1. Tenor: a voz mais aguda dos homens, se situa uma oitava abaixo do soprano. Juntamente com o soprano, são as vozes mais procuradas para solos em concertos e eventos. Conheça o nosso tenor Néstor Gurry na seção “Ouça e Veja“;

2. Barítono: a voz masculina intermediária, nem muito grave, nem muito aguda. É bem comum nos países  da América Latina, principalmente no Brasil;

3. Baixo: a mais mais grave das vozes humanas. Assim como o meio-soprano, é bastante encontrada nos países nórdicos e do leste europeu.

Um dos grandes diferenciais, do grupo musical “Robério Molinari Eventos”, são os arranjos das músicas feitos, não só para os solos das vozes agudas feminina e masculina (que é o comum entre os grupos musicais), mas arranjos feitos também para dueto de soprano e tenor. Conheça os nossos áudios e vídeos desses duetos na seção “Ouça e Veja“.

Um dos modos de se classificar os instrumentos musicais é o de agrupá-los em quatro grandes famílias ou naipes:

  1. Cordas
  2. Sopros de Madeiras
  3. Sopros de Metais
  4. Percussão

Há, ainda, o grupo dos instrumentos Eletro-eletrônicos, que se utilizam das mesmas características dos quatro naipes acima, porém com amplificação elétrica (ex.: baixo elétrico e guitarra) e/ou geração de sons por meios eletrônicos (ex.: teclados e sintetizadores).

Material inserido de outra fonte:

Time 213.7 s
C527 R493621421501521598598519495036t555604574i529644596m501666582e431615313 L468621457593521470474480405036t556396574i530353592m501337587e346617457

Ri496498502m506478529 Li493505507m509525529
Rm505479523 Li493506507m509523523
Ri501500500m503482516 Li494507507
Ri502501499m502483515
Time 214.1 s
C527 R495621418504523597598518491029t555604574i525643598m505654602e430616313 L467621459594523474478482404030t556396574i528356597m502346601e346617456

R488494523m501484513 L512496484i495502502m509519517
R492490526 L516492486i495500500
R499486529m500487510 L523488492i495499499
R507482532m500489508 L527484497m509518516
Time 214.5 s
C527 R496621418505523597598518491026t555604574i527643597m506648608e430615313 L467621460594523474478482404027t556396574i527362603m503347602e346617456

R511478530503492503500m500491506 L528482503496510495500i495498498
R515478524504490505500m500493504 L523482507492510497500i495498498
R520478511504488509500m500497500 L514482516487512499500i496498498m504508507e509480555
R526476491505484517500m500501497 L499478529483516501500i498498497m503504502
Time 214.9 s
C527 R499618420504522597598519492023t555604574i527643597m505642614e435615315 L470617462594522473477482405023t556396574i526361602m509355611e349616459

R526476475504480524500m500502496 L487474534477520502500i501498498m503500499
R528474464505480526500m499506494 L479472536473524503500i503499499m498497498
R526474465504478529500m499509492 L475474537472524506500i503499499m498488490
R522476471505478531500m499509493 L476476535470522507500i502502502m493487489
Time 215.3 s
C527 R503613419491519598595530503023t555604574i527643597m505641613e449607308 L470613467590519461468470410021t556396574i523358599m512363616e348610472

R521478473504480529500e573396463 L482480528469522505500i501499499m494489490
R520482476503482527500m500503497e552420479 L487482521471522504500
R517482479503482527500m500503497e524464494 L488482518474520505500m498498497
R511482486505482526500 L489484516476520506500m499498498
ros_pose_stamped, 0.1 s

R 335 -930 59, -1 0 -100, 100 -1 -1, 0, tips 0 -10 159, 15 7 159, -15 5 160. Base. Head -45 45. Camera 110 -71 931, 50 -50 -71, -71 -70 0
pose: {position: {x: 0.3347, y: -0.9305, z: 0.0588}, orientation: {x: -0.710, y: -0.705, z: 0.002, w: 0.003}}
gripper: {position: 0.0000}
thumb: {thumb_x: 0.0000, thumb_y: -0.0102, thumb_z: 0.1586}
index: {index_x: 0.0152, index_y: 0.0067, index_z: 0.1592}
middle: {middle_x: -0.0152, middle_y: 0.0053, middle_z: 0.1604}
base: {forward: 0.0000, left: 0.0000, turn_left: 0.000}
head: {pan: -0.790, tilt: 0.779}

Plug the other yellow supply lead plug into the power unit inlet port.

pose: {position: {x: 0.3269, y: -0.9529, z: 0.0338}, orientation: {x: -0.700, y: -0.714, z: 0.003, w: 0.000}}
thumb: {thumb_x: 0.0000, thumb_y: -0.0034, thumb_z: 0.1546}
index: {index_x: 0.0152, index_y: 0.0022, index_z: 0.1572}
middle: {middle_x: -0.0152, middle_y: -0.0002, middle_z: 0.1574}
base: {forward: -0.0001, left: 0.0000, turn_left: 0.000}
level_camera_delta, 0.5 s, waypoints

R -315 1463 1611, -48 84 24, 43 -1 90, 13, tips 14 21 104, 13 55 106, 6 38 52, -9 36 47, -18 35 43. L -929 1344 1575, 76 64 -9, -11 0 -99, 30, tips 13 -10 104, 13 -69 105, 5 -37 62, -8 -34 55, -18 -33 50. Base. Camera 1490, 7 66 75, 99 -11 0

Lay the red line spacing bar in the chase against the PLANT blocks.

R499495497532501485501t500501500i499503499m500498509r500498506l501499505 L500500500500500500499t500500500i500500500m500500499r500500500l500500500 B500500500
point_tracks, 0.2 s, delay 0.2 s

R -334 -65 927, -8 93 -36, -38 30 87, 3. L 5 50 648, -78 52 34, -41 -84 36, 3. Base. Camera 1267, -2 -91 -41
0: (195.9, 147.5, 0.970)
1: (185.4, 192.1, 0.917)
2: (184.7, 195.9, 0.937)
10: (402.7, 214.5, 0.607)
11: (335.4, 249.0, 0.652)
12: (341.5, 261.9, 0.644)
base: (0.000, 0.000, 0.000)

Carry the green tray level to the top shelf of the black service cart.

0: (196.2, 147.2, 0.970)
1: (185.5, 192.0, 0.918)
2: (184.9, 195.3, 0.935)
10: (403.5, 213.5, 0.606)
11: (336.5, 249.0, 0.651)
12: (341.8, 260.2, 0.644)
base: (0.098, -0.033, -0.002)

Esses quatro naipes, por sua vez, se subdividem em:

1. Cordas:

  1. Friccionadas por arco: violino, rabeca, viola (de orquestra), violoncelo, contrabaixo, etc.
  2. Dedilhadas ou pulsadas por palheta: harpa, violão, guitarra, bandolim, cavaquinho, cravo, etc.
  3. Percutidas: piano, cimbalão, clavicórdio, etc.

2. Sopros de Madeiras:

  1. Embocadura livre: flauta transversal, flauta doce, ocarina, etc.
  2. Palheta simples: clarinete, saxofone, harmônio, gaita, etc.
  3. Palheta dupla: oboé, corne-inglês, fagote, etc.

3. Sopros de Metais: trompete, corneta, trompa, trombone, bombardino, tuba, etc.

Há, ainda, o órgão de tubos, que é um instrumento de Sopro Misto, pois nele se encontram características da família das madeiras e dos metais, simultaneamente.

4. Percussão:
  1. Sons Determinados: xilofone, vibrafone, metalofone, tímpanos, etc.
  2. Sons Indeterminados: bateria, caixa, pandeiro, chocalho, pratos, etc.

O naipe da Percussão também pode ser classificado como “De corpo duro sonoro” (sinos, claves, agogô, caxixi, etc.) ou “De membrana elástica” (os tambores em geral). Podem também se classificar como: “de Metal” (pratos, agogô, vibrafone, etc.), “de Madeira” (chicote, xilofone, woodblocks, etc.) e, ainda, outros tipos de classificações mais específicas.